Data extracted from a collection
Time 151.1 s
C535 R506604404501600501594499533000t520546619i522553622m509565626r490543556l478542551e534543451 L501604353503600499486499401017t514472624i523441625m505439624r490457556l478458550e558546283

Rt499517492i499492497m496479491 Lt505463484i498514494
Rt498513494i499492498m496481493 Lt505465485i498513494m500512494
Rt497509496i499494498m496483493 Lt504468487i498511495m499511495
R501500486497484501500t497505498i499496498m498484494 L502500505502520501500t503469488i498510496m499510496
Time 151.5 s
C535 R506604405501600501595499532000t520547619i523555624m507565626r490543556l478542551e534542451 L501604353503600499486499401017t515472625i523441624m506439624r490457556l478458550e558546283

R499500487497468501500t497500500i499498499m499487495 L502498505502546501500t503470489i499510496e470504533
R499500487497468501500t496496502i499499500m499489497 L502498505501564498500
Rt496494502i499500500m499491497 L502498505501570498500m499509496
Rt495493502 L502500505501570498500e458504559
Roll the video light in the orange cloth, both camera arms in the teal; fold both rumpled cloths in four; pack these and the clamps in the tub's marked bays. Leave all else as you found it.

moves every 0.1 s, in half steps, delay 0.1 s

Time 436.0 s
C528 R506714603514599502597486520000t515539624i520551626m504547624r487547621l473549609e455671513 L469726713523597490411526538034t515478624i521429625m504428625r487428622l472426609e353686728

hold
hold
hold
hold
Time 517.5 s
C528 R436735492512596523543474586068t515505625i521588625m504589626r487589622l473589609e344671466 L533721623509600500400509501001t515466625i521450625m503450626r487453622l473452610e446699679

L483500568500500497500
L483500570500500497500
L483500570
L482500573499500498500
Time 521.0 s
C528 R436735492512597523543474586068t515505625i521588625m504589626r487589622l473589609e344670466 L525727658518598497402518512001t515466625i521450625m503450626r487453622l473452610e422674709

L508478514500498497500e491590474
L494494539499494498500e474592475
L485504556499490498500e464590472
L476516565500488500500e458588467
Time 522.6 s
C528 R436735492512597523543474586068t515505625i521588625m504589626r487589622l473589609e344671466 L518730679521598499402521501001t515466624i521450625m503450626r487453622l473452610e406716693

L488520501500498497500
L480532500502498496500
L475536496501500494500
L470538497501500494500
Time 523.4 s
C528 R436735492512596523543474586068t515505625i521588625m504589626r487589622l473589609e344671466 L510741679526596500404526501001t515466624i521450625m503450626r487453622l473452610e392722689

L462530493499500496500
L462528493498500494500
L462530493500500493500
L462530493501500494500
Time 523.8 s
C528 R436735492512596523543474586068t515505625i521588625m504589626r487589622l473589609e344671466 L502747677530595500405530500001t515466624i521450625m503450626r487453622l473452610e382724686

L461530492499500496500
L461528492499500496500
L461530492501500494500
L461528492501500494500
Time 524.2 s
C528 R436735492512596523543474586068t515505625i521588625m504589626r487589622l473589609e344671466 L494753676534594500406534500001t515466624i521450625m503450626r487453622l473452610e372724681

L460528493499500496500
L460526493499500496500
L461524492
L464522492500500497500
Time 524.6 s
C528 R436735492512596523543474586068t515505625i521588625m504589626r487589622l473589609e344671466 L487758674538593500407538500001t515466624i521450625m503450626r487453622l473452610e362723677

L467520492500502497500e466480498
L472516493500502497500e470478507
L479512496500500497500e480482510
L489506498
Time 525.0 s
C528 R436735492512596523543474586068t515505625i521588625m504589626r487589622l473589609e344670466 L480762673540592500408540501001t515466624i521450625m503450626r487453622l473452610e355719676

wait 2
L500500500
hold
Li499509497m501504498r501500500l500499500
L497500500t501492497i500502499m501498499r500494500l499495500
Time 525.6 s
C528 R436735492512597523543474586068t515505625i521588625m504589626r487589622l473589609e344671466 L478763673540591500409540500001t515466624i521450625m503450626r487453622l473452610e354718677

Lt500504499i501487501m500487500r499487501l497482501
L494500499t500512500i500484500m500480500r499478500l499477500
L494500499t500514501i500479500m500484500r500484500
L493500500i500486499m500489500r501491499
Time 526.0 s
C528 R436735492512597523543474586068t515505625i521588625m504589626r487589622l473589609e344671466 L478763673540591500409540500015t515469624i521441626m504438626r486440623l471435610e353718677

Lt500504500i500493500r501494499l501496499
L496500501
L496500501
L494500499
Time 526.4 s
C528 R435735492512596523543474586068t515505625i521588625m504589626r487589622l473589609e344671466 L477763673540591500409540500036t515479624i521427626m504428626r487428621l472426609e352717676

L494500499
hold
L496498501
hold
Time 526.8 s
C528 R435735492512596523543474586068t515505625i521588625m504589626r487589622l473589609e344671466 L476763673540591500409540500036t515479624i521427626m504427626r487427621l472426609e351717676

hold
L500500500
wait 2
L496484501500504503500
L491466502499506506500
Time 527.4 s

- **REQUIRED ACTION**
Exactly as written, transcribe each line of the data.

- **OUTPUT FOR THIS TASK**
Time 151.1 s
C535 R506604404501600501594499533000t520546619i522553622m509565626r490543556l478542551e534543451 L501604353503600499486499401017t514472624i523441625m505439624r490457556l478458550e558546283

Rt499517492i499492497m496479491 Lt505463484i498514494
Rt498513494i499492498m496481493 Lt505465485i498513494m500512494
Rt497509496i499494498m496483493 Lt504468487i498511495m499511495
R501500486497484501500t497505498i499496498m498484494 L502500505502520501500t503469488i498510496m499510496
Time 151.5 s
C535 R506604405501600501595499532000t520547619i523555624m507565626r490543556l478542551e534542451 L501604353503600499486499401017t515472625i523441624m506439624r490457556l478458550e558546283

R499500487497468501500t497500500i499498499m499487495 L502498505502546501500t503470489i499510496e470504533
R499500487497468501500t496496502i499499500m499489497 L502498505501564498500
Rt496494502i499500500m499491497 L502498505501570498500m499509496
Rt495493502 L502500505501570498500e458504559
Roll the video light in the orange cloth, both camera arms in the teal; fold both rumpled cloths in four; pack these and the clamps in the tub's marked bays. Leave all else as you found it.

moves every 0.1 s, in half steps, delay 0.1 s

Time 436.0 s
C528 R506714603514599502597486520000t515539624i520551626m504547624r487547621l473549609e455671513 L469726713523597490411526538034t515478624i521429625m504428625r487428622l472426609e353686728

hold
hold
hold
hold
Time 517.5 s
C528 R436735492512596523543474586068t515505625i521588625m504589626r487589622l473589609e344671466 L533721623509600500400509501001t515466625i521450625m503450626r487453622l473452610e446699679

L483500568500500497500
L483500570500500497500
L483500570
L482500573499500498500
Time 521.0 s
C528 R436735492512597523543474586068t515505625i521588625m504589626r487589622l473589609e344670466 L525727658518598497402518512001t515466625i521450625m503450626r487453622l473452610e422674709

L508478514500498497500e491590474
L494494539499494498500e474592475
L485504556499490498500e464590472
L476516565500488500500e458588467
Time 522.6 s
C528 R436735492512597523543474586068t515505625i521588625m504589626r487589622l473589609e344671466 L518730679521598499402521501001t515466624i521450625m503450626r487453622l473452610e406716693

L488520501500498497500
L480532500502498496500
L475536496501500494500
L470538497501500494500
Time 523.4 s
C528 R436735492512596523543474586068t515505625i521588625m504589626r487589622l473589609e344671466 L510741679526596500404526501001t515466624i521450625m503450626r487453622l473452610e392722689

L462530493499500496500
L462528493498500494500
L462530493500500493500
L462530493501500494500
Time 523.8 s
C528 R436735492512596523543474586068t515505625i521588625m504589626r487589622l473589609e344671466 L502747677530595500405530500001t515466624i521450625m503450626r487453622l473452610e382724686

L461530492499500496500
L461528492499500496500
L461530492501500494500
L461528492501500494500
Time 524.2 s
C528 R436735492512596523543474586068t515505625i521588625m504589626r487589622l473589609e344671466 L494753676534594500406534500001t515466624i521450625m503450626r487453622l473452610e372724681

L460528493499500496500
L460526493499500496500
L461524492
L464522492500500497500
Time 524.6 s
C528 R436735492512596523543474586068t515505625i521588625m504589626r487589622l473589609e344671466 L487758674538593500407538500001t515466624i521450625m503450626r487453622l473452610e362723677

L467520492500502497500e466480498
L472516493500502497500e470478507
L479512496500500497500e480482510
L489506498
Time 525.0 s
C528 R436735492512596523543474586068t515505625i521588625m504589626r487589622l473589609e344670466 L480762673540592500408540501001t515466624i521450625m503450626r487453622l473452610e355719676

wait 2
L500500500
hold
Li499509497m501504498r501500500l500499500
L497500500t501492497i500502499m501498499r500494500l499495500
Time 525.6 s
C528 R436735492512597523543474586068t515505625i521588625m504589626r487589622l473589609e344671466 L478763673540591500409540500001t515466624i521450625m503450626r487453622l473452610e354718677

Lt500504499i501487501m500487500r499487501l497482501
L494500499t500512500i500484500m500480500r499478500l499477500
L494500499t500514501i500479500m500484500r500484500
L493500500i500486499m500489500r501491499
Time 526.0 s
C528 R436735492512597523543474586068t515505625i521588625m504589626r487589622l473589609e344671466 L478763673540591500409540500015t515469624i521441626m504438626r486440623l471435610e353718677

Lt500504500i500493500r501494499l501496499
L496500501
L496500501
L494500499
Time 526.4 s
C528 R435735492512596523543474586068t515505625i521588625m504589626r487589622l473589609e344671466 L477763673540591500409540500036t515479624i521427626m504428626r487428621l472426609e352717676

L494500499
hold
L496498501
hold
Time 526.8 s
C528 R435735492512596523543474586068t515505625i521588625m504589626r487589622l473589609e344671466 L476763673540591500409540500036t515479624i521427626m504427626r487427621l472426609e351717676

hold
L500500500
wait 2
L496484501500504503500
L491466502499506506500
Time 527.4 s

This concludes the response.